Types of Emotional Abuse
There are many types of emotional abuse. If you are a teenager in a dating relationship, how do you know if you’re being emotionally abused? You may wonder, “Is this abuse?” How do you know if your boyfriend or girlfriend is being emotionally abusive? Here is a list of behavior that is considered emotional abuse.
- He insults or criticizes you.
- He tells you what to wear, where to go, what to do.
- He acts jealous or possessive.
- He forbids you to spend time with your friends, only with him.
- He texts or IMs you excessively so that he always knows what you’re doing.
- He looks at you or behaves in a manner that scares you.
- He tries to force you to have sex before you’re ready, including oral sex.
- He threatens to hurt you if you leave him.
- He blames you for the hurtful things he says and does.
What to Do If You’re Being Emotionally Abused
The important thing to keep in mind if you’re being emotionally abused is that you are not to blame for the abuse. One of the things that emotional abuse does is that it lowers your self-esteem, making you feel like you are unworthy of a better relationship that makes you happy. Because of this, you may feel like no one else would ever love you or find you attractive. You may want to stay with the abuser because you don’t want to be alone and you don’t think anyone else would want you.
If you recognize any of the types of emotional abuse listed above, realize that you do deserve better and that you need to get out of this abusive relationship.
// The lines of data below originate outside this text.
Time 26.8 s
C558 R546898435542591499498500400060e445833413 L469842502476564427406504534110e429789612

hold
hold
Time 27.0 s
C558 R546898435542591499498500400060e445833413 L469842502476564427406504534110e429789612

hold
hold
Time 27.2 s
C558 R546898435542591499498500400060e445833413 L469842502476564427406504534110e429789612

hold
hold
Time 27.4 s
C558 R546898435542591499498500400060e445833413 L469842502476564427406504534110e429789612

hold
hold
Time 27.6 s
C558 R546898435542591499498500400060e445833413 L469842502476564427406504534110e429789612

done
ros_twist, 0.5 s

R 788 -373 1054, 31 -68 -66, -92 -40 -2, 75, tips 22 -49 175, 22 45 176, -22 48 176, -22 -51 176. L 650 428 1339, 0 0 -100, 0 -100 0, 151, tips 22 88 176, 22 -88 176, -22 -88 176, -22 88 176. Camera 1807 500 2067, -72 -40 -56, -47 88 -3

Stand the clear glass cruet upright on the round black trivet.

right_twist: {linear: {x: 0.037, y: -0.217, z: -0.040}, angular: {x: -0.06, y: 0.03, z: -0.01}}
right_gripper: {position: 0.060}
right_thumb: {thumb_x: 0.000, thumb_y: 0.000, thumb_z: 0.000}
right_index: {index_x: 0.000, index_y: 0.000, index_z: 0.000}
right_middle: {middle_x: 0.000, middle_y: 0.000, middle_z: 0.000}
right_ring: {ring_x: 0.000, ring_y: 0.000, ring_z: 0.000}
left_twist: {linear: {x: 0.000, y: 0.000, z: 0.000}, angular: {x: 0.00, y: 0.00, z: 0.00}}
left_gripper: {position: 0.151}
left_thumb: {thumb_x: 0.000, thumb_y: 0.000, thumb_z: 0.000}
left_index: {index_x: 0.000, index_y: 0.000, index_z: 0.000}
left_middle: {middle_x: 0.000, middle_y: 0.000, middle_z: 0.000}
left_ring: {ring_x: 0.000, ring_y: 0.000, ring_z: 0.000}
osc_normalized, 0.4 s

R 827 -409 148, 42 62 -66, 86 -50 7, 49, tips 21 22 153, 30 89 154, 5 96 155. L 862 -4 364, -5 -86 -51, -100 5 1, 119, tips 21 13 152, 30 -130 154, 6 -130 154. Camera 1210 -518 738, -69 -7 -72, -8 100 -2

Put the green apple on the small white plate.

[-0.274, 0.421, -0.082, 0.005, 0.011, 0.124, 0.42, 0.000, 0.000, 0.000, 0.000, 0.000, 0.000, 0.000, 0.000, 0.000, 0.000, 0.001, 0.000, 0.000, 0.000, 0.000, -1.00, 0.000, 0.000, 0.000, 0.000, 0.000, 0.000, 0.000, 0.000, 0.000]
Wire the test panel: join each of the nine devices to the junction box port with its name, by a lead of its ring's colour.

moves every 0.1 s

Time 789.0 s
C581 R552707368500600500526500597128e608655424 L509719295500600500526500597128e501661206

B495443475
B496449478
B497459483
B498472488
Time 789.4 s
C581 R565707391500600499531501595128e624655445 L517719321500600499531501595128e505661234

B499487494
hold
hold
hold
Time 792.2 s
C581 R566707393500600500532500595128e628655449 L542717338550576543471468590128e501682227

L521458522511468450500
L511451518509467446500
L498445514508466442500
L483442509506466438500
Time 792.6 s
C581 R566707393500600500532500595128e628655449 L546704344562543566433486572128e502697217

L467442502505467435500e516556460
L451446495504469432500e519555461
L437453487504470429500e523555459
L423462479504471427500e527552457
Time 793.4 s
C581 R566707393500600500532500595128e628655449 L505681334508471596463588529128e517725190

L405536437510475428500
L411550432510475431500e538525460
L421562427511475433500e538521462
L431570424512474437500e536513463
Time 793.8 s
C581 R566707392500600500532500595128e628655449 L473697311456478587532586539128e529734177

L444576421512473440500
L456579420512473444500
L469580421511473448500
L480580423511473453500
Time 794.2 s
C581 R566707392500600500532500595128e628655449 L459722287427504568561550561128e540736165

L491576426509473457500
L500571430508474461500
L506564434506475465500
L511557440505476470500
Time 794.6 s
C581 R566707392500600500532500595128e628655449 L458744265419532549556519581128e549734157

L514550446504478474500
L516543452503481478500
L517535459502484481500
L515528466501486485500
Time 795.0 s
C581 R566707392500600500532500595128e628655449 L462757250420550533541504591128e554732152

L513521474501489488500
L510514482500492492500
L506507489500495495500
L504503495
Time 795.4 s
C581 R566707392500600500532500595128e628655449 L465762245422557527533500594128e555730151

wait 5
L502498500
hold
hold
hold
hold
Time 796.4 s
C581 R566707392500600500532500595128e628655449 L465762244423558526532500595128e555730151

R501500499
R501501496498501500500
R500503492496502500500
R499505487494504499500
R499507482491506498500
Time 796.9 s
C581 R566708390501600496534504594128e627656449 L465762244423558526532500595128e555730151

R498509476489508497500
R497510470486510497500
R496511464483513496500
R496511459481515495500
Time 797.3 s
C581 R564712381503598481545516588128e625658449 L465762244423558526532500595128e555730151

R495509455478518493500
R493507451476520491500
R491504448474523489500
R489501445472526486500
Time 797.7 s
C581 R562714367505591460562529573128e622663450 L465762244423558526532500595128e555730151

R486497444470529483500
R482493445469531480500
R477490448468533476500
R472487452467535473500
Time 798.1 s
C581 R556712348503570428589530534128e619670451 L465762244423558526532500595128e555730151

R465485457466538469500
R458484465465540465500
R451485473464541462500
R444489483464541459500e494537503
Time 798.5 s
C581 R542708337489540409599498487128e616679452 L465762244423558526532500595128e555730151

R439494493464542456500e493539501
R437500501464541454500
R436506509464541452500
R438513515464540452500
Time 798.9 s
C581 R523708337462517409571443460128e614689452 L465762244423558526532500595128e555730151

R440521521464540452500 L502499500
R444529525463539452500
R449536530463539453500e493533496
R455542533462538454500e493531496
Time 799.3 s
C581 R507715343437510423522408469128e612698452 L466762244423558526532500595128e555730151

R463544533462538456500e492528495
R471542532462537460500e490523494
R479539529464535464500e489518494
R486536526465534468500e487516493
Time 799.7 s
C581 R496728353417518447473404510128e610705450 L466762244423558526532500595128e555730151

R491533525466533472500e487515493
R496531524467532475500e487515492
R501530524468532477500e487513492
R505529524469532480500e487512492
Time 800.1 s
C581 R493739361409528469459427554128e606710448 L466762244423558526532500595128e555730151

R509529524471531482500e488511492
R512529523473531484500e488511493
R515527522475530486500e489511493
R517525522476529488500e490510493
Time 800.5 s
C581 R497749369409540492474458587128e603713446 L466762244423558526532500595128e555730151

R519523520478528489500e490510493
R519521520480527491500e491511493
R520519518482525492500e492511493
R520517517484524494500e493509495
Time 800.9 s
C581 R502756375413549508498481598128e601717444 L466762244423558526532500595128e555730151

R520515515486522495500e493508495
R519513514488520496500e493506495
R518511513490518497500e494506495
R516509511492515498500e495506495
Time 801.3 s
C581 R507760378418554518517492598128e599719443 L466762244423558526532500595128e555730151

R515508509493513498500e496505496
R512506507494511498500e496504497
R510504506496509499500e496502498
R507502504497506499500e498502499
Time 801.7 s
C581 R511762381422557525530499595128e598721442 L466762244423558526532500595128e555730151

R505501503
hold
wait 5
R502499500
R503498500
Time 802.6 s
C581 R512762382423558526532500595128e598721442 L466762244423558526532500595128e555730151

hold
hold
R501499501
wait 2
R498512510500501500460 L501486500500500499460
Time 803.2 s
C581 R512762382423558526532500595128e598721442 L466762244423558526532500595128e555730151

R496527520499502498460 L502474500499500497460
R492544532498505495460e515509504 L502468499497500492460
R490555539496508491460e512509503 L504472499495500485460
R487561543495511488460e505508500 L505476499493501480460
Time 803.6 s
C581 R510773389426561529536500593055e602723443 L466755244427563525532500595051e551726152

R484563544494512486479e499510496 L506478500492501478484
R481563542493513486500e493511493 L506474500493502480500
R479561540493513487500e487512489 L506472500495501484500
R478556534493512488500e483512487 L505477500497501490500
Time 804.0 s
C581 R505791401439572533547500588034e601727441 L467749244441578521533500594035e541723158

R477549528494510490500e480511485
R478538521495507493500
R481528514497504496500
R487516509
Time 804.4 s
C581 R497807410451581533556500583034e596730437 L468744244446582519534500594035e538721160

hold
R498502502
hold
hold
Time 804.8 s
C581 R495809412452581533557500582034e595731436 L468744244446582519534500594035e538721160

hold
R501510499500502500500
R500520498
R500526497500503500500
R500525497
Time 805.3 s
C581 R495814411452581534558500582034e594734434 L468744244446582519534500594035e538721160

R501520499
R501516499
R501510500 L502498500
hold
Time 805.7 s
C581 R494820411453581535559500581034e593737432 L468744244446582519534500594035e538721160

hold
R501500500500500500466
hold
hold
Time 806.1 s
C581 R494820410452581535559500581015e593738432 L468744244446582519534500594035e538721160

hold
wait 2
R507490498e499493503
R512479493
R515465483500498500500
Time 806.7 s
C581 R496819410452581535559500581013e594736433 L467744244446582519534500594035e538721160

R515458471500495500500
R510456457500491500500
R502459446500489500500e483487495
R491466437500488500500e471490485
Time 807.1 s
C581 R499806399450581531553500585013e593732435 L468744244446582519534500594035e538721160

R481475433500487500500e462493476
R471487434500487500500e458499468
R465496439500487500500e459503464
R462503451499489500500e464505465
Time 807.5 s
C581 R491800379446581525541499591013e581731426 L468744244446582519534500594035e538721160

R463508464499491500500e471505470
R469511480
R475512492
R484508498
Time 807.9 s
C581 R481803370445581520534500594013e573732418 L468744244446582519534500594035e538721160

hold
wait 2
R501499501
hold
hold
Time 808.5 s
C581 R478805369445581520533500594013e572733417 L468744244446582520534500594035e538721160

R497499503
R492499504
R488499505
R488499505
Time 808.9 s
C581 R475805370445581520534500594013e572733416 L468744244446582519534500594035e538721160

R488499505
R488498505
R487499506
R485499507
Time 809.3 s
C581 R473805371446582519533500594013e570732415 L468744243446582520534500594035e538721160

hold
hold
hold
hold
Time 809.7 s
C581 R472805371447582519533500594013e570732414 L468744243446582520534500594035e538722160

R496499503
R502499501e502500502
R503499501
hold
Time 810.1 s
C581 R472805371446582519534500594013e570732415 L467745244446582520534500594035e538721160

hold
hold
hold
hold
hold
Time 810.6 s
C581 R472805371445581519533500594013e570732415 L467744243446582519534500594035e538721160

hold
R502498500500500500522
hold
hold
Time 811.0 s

You can call the National Teen Dating Abuse Helpline at 1-866-331-9474 for help and advice. The helpline is available 24 hours a day, 365 days a year, and all calls are anonymous and confidential. Calling the helpline can give you the courage you need to get out of your abusive relationship.
If you fear for your safety, do not break up with your boyfriend or girlfriend in person; do it over the phone or by email. Make sure you do not end up alone with him or her; if you have to talk in person, make sure it is in public with friends or others around you. Tell your parents and your friends so that they know what is going on. Call 911 if you ever feel you are in immediate danger.